Issue preclusion, however, in non-bankruptcy contexts (there’s a huge statutory framework underlying bankruptcy) is more generous. If person A sues their bank saying that they mishandle transactions, and person B (unrelated to person A) sues their bank saying that they mishandle transactions, it’s perfectly possible that person A could win and person B could lose, even if they present identical factual situations, and that the result in case 1 would not have an impact on case 2.
I seriously doubt that either case would actually have a preclusive impact on the other.
So here’s how I translate what Nye is saying: “This issue may be bogus, but EC will absolutely try to use it either way, and create more vexatious motion practice, so let’s try and combine the two cases for efficiency’s sake, and by ‘efficiency,’ I mean ‘avoiding stupid motions that waste money.'”
While I empathize with that, I am not sure the court will accept the argument that we should lump all the EC cases together and stick the court with them forever and ever just because EC might file stupid motions.
AJ raises several points on timeliness.
First, discovery is not yet finished. (More about this later).
Second, some of the conduct raised in the counterclaim had not occurred until fairly recently (e.g. one month ago), and so AJ was not dilatory in filing this motion.
Finally, as to the arbitration clause, AJ says this:
The fact that there is an arbitration clause in the publishing agreements does not weigh against allowing intervention, because the scope of arbitration is quite limited. The publishing agreement in Exhibit 1 to the intervening counterclaim . . . provides generally for arbitration, and then states, “Notwithstanding the foregoing, the parties shall have the right to conduct discovery and the right to seek injunctive relief in any court in the State of Ohio.”

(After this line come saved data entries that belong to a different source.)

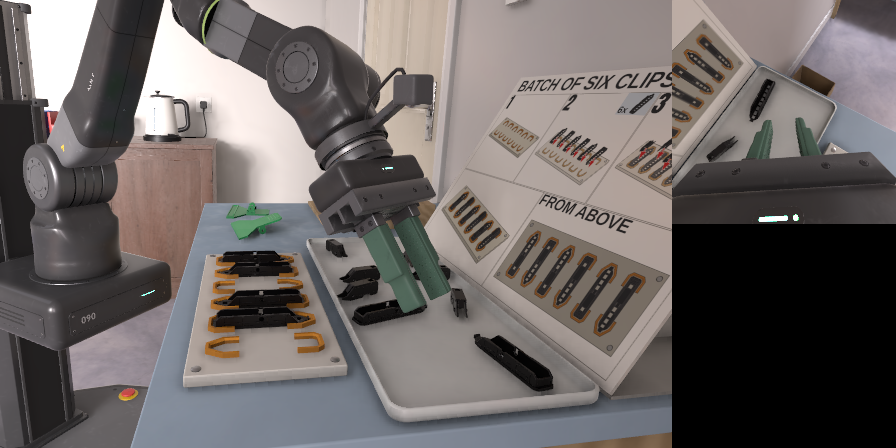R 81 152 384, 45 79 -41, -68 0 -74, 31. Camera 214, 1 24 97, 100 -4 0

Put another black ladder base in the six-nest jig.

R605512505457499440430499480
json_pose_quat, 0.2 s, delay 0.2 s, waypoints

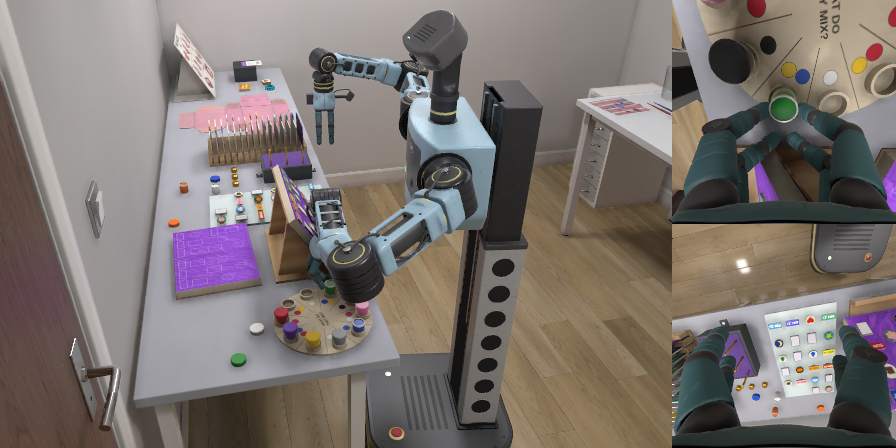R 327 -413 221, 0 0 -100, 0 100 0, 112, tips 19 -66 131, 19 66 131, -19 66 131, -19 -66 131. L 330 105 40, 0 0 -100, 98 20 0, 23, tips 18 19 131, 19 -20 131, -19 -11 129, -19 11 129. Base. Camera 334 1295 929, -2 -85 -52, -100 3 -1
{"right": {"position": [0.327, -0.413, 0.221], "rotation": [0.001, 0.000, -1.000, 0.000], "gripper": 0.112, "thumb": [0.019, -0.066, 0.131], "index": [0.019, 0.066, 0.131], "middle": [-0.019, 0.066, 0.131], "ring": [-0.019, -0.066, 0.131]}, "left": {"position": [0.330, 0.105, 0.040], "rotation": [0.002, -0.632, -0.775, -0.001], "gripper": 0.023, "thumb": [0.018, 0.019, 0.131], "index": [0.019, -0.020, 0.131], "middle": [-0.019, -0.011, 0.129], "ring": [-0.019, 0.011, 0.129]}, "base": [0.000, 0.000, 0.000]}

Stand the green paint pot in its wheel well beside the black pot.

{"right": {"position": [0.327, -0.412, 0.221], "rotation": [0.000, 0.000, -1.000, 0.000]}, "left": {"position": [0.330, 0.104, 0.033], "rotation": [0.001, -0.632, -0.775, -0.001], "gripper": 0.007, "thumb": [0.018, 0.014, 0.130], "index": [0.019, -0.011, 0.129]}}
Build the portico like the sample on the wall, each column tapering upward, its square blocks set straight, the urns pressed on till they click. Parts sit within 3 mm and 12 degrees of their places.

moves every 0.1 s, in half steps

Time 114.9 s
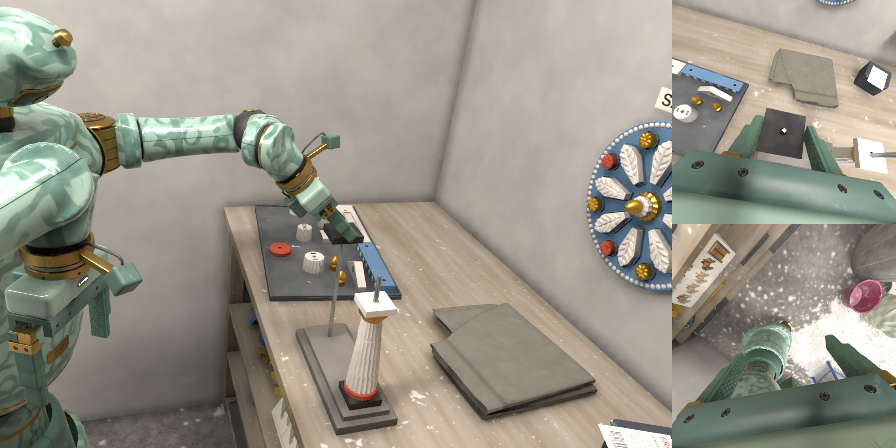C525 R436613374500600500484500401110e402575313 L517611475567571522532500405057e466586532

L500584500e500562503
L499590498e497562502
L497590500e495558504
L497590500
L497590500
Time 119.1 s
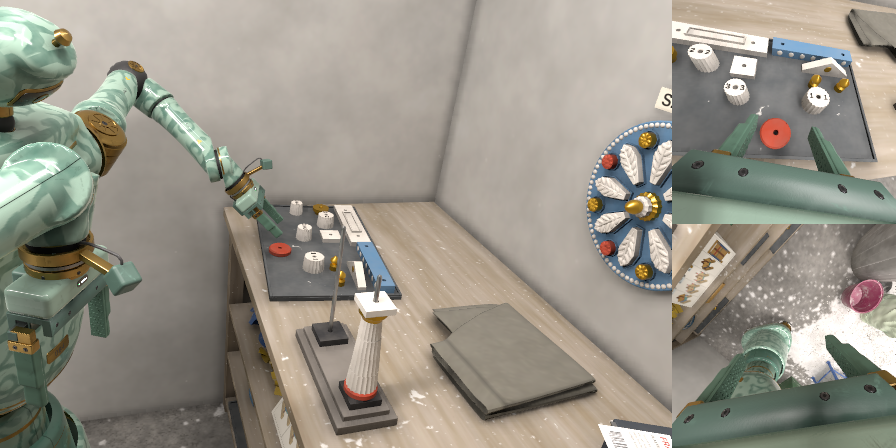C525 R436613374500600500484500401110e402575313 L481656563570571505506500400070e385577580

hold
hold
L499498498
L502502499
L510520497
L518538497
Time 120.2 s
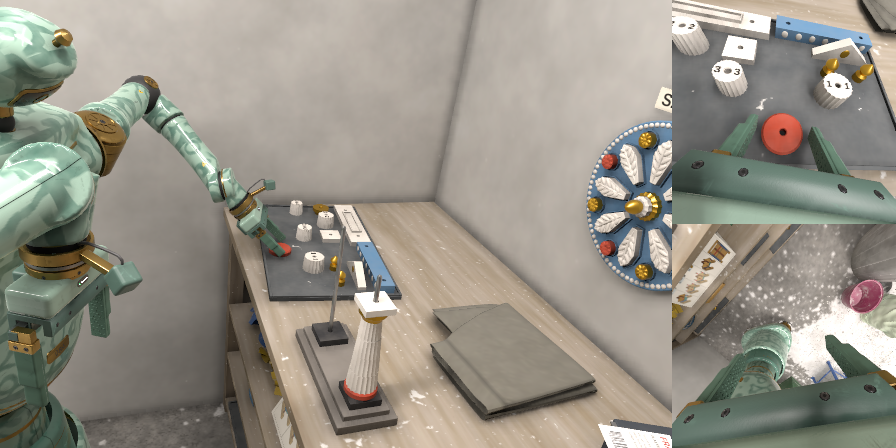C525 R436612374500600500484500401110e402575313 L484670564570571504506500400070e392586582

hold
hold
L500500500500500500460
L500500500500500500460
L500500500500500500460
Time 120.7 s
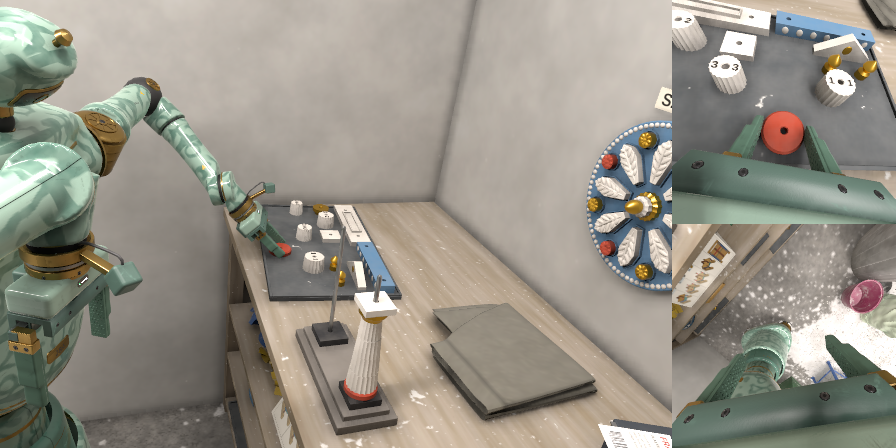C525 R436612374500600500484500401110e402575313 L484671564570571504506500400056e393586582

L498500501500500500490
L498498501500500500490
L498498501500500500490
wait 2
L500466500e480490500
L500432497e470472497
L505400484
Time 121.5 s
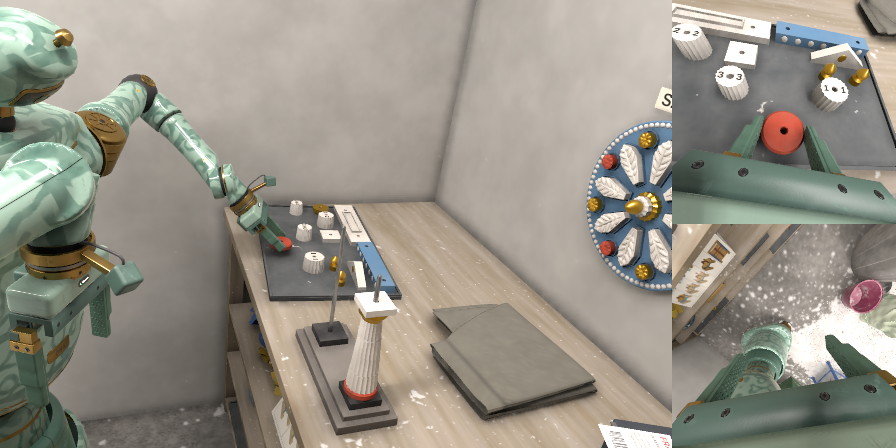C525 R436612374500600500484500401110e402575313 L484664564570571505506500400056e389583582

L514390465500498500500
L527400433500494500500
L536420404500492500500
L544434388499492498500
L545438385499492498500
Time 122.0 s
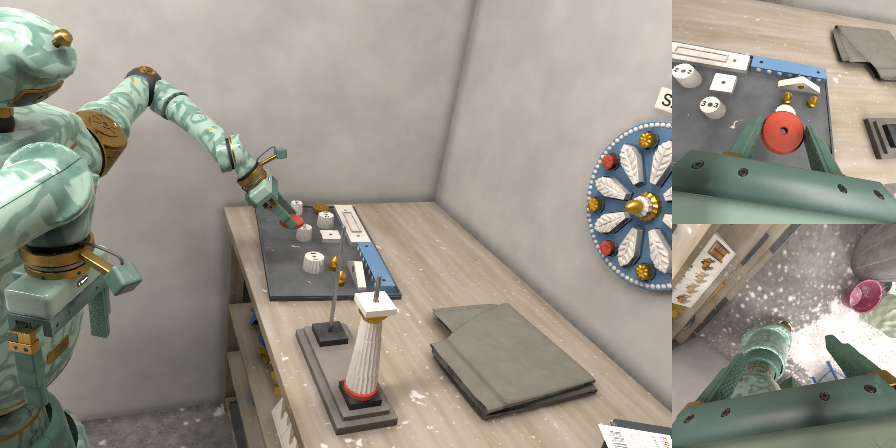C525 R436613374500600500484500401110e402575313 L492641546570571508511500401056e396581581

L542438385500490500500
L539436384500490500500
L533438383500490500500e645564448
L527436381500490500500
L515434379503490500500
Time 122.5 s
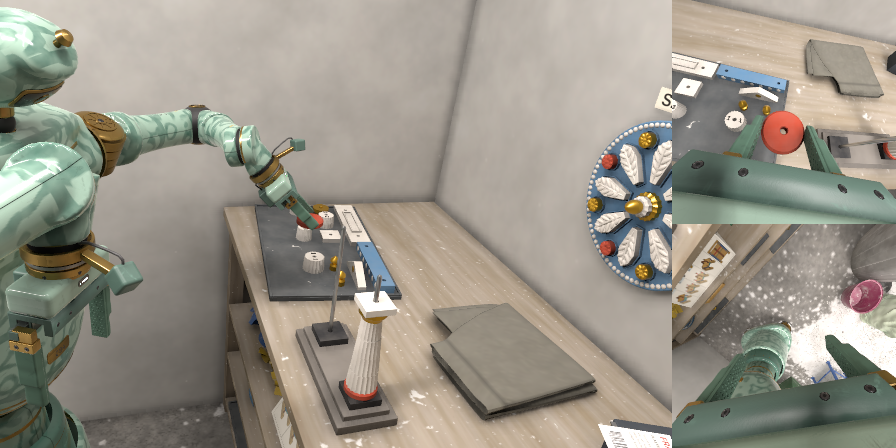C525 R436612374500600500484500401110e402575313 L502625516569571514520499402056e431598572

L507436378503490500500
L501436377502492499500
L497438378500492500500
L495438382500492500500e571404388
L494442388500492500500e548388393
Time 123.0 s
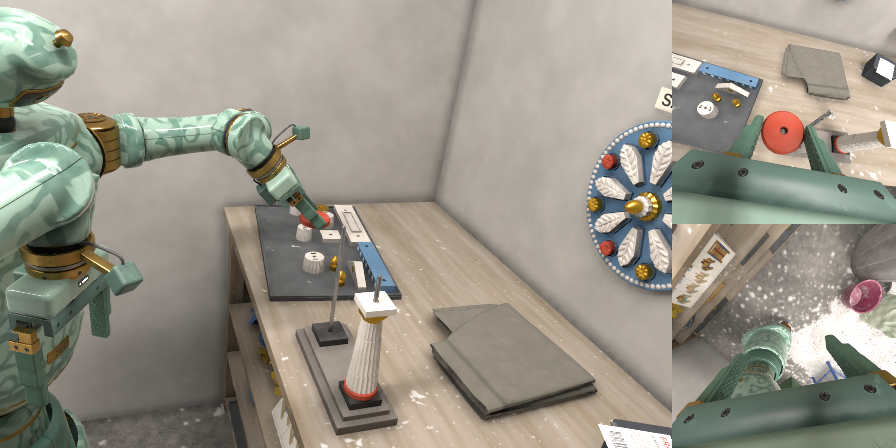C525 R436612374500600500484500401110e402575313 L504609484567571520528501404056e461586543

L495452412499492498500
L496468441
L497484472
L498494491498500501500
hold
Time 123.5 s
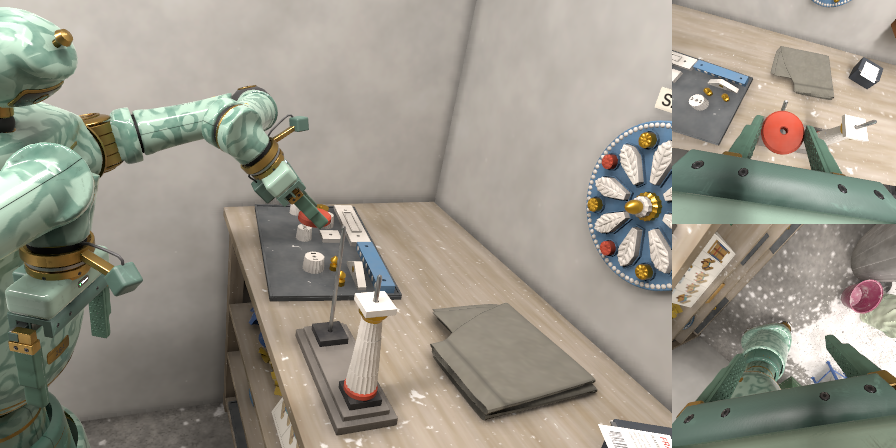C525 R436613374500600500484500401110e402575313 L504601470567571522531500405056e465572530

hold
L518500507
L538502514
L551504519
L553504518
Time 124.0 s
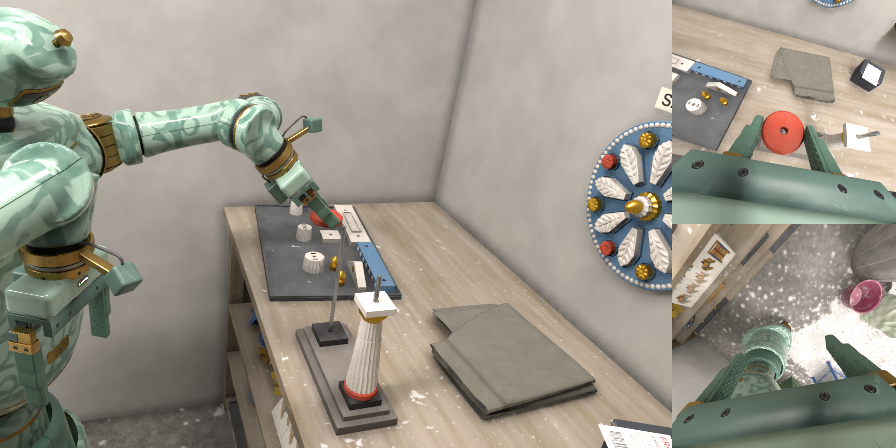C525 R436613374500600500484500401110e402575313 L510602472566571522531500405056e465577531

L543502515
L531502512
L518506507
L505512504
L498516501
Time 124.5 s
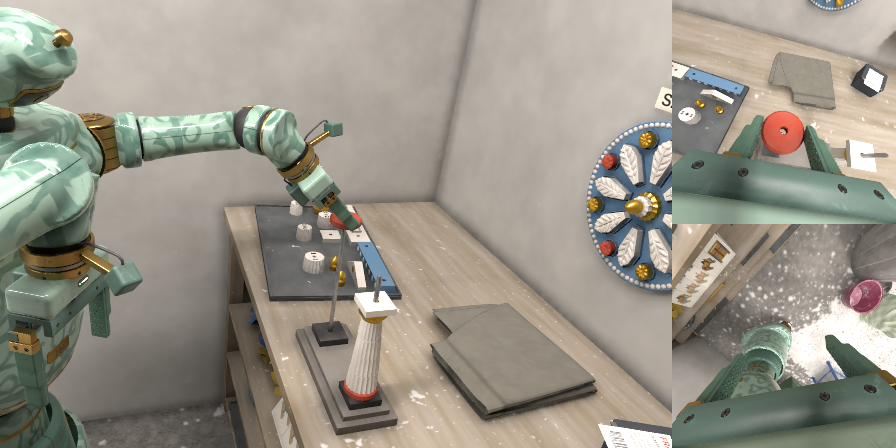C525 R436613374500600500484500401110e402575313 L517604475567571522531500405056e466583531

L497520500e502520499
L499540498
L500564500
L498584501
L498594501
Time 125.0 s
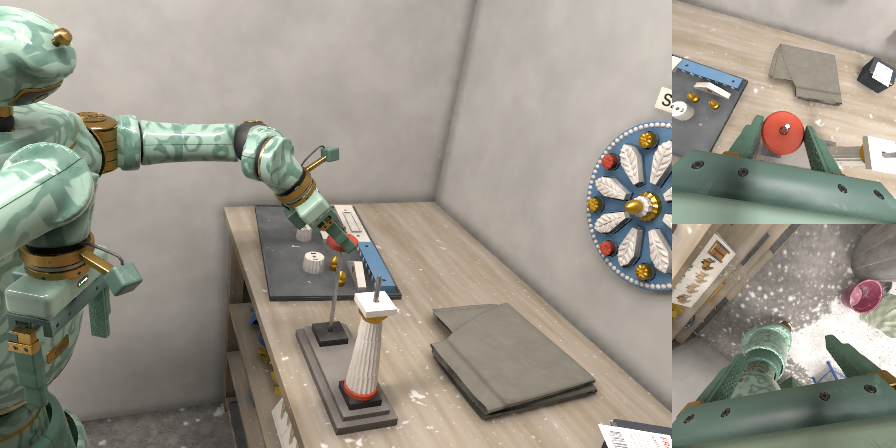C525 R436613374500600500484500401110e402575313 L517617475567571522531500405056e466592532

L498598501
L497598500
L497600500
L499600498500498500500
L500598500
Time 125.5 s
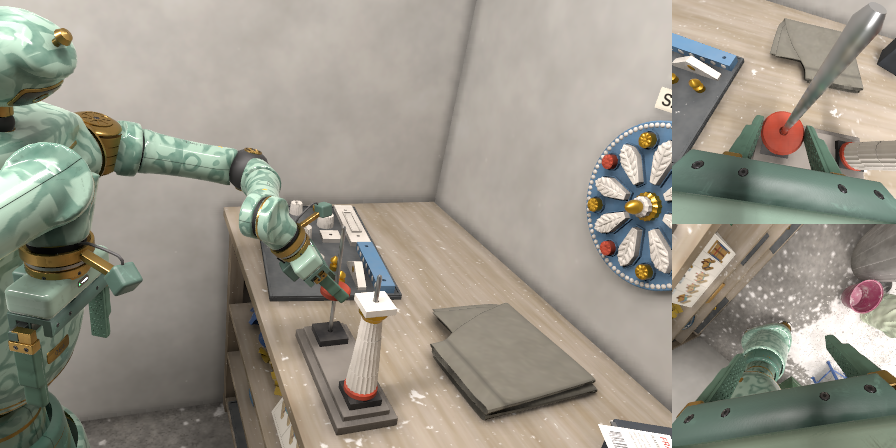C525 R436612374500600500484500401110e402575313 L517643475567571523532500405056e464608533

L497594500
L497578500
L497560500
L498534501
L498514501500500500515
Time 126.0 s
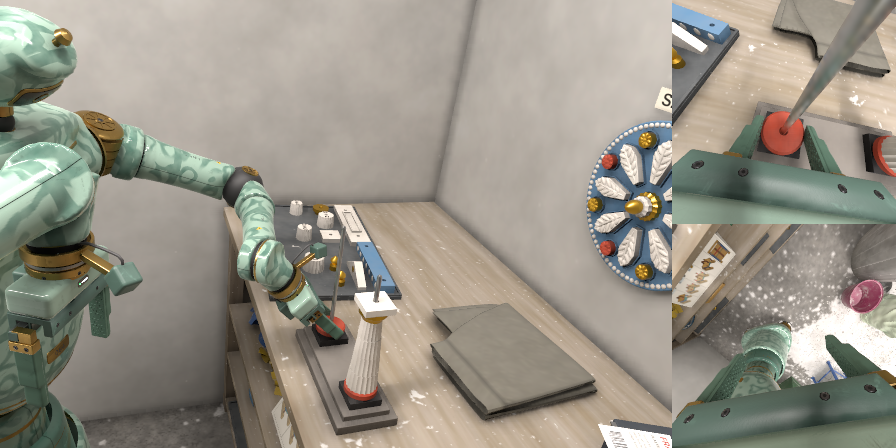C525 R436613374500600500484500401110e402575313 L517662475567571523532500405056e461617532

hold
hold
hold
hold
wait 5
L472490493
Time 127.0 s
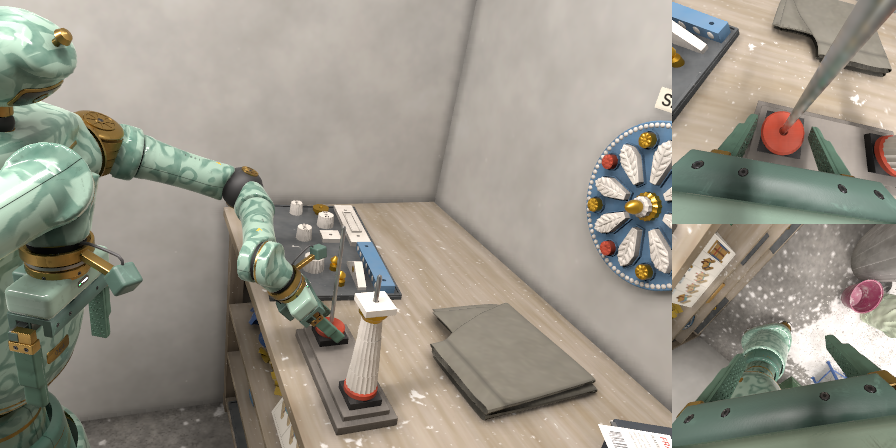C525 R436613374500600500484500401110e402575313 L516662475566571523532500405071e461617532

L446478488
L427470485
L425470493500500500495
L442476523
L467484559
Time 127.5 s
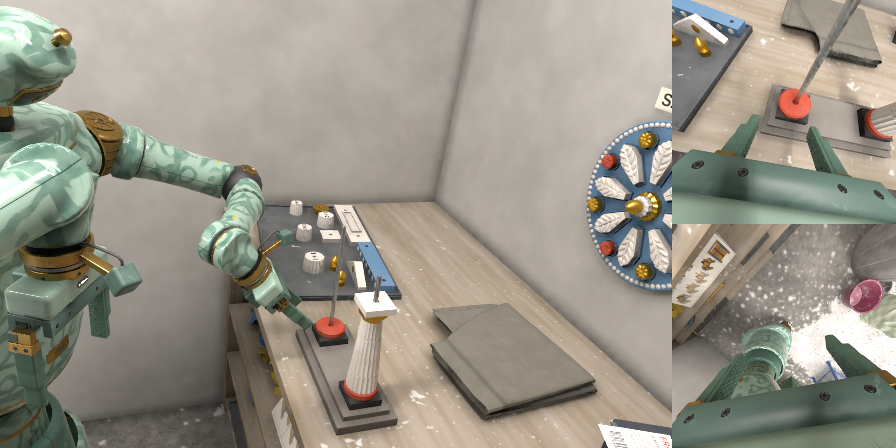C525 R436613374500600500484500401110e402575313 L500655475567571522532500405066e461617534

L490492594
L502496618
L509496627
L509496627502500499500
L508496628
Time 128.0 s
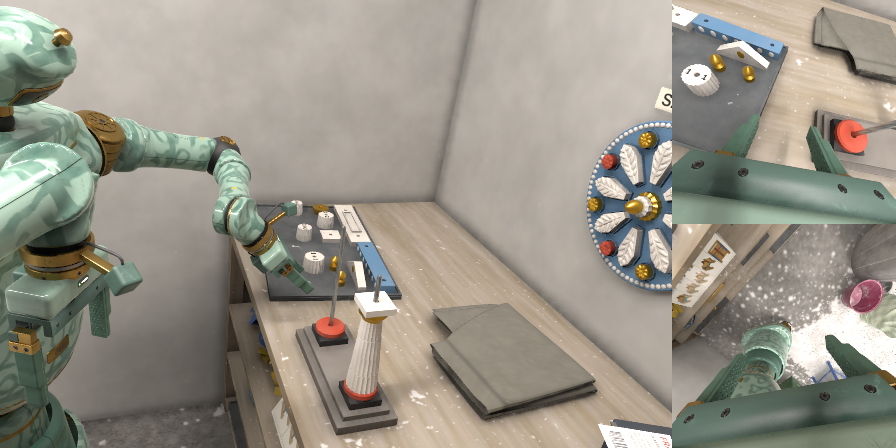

And that, folks, is why the counterclaim is structured as it is: seeking injunctive relief and a declaratory judgment first. I note that claim 3 of the counterclaim is a pure claim for money damages and breach of contract, which would fall under the (very) limited scope of the arbitration clause, and Nye kind of doesn’t really say anything about that.
My takeaway? I still think it’s likely the court will bounce this, but again, I don’t know for sure. And if the court does bounce it, I suspect we’ll see it get refiled in some form, and we’ll be able to have our popcorn and eat it, too.
I’m going to try and publish another post covering both the motion for summary judgment on the counterclaim and the discovery issues, hopefully soon, hopefully tonight, because there’s some interesting stuff that just got filed in that today. But for now, I need to walk the dog and have dinner.